My mom locked us out of the house in summer. I guess we were pretty much wild animals. A neighbor lady always called us that, and I thought it was so cool. We’d all snarl and growl back at her...Great fun
Parents were having a party and the kids (including me)stayed outside to watch the thunder and lightning shoot across the sky..It was a glorious sight at night....Nobody warned us..I doubt the parents even knew we were out there....
Fewer accidental deaths and more murder and suicide now.
Did most of those things, except we had a swimming pool. Went camping at the beach each summer.
Practically a wunderkind, Hahn began studying chemistry at age 10 and had fabricated nitroglycerin by 14. Before attempting to build his reactor, Hahn tarnished his bedroom with his experiments, so his parents moved his work to their basement, before settling on the shed. Hahn gathered information by contacting the Nuclear Regulatory Commission, hoping to gain insight into the steps of building a breeder reactor. In most cases, Hahn was able to gather the info he needed with the help of aliases and cover stories...
utilizing household items and a lead block as a stand-in reactor, Hahn got to work. He collected thorium from lanterns, radium from clocks, tritium from gunsights, and lithium from $1,000 worth of batteries he bought himself. Hahn also employed coffee filters and pickle jars to handle dangerous and potentially deadly chemicals. The lack of protection, save for his gas mask, tragically, was later said to have affected Hahn’s life expectancy...
When the experiment met its threshold, Hahn had created a crude neutron source. While unable to produce fissionable fuel at the rate of other reactors, the the Boy Scout’s experiment was already spreading detectable radiation several houses away...
Hahn served in both the United States Navy and the United States Marine Corps, but only found new complications with mental health as he grew older.
A real-life Dexter’s Lab.
LGBTQ trend was from substituting soy formula for milk. Even cow milk is better for babies than soy formula. Soy made them all androgynous.
Rode bikes all summer, got spanked with belt, hair brush or whatever was in reach, went to the beach, went camping to the beach, or mountains. The 60’s to the 80’s were great to be a kid or raise a kid
My friend Pinky and I were 12, and his brother Sammy was 16 and had a driver’s license.
We would load up their Dad’s shotguns, rifles and pistols into the trunk of their car, and Sammy would drive us to an empty field on the edge of town. We’d set up a range of cans and bottles on fence posts, and start blasting away.
Once a cop came by. He walked up, surveyed the scene. He asked, “who owns these guns?” Our reply: “Sammy’s Dad, sir”
“Does he know you’re here with them?”
“Yes, sir.

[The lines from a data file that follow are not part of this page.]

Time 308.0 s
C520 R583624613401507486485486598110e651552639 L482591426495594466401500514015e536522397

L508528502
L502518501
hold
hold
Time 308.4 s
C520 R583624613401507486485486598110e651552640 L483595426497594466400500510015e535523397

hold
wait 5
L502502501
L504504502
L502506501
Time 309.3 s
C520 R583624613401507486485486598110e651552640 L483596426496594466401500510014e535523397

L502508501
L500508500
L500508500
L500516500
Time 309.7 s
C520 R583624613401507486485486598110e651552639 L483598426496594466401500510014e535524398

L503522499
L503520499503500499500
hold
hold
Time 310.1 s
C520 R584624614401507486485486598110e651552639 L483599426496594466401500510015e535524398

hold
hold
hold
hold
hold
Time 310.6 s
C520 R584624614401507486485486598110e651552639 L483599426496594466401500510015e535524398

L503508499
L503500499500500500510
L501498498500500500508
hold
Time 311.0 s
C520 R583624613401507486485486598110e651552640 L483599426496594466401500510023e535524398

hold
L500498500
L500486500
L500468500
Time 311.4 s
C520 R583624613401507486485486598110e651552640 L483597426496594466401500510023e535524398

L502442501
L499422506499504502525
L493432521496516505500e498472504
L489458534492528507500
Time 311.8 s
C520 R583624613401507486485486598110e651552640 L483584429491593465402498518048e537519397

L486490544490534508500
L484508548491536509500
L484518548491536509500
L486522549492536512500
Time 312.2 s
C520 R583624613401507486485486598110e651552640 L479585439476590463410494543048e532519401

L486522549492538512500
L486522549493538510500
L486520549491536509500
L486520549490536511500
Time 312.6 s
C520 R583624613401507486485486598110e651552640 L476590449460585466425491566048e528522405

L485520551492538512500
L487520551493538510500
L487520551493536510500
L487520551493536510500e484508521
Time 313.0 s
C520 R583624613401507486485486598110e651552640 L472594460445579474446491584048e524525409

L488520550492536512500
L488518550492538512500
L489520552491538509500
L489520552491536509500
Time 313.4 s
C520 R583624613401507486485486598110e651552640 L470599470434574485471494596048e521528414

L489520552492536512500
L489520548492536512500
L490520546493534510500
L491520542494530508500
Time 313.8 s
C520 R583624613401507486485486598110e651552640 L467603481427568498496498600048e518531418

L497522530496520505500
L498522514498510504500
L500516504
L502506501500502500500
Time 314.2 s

He lets us use them.”
He simply said: “OK boys, just be careful” and got back in his patrol car and left.
We’d go across the bay in the whaler camp out on the sandbar at the JP Morgan estate.
...uphill both ways.
I just went through the slideshow. We did most of that stuff well into the 80’s.
I don’t remember anyone getting killed or seriously injured.
If I commented on my childhood,
Well I won’t.
It was good fun! I miss those days.
OK one more.
My friend saved up $300.
His mom let him buy a ‘64 Belvedere. V8, I recall.
We were about 13 years old.
His family lived on a dead end street.
We would drive it after school, up and down the street.
It’s the best memory of my childhood.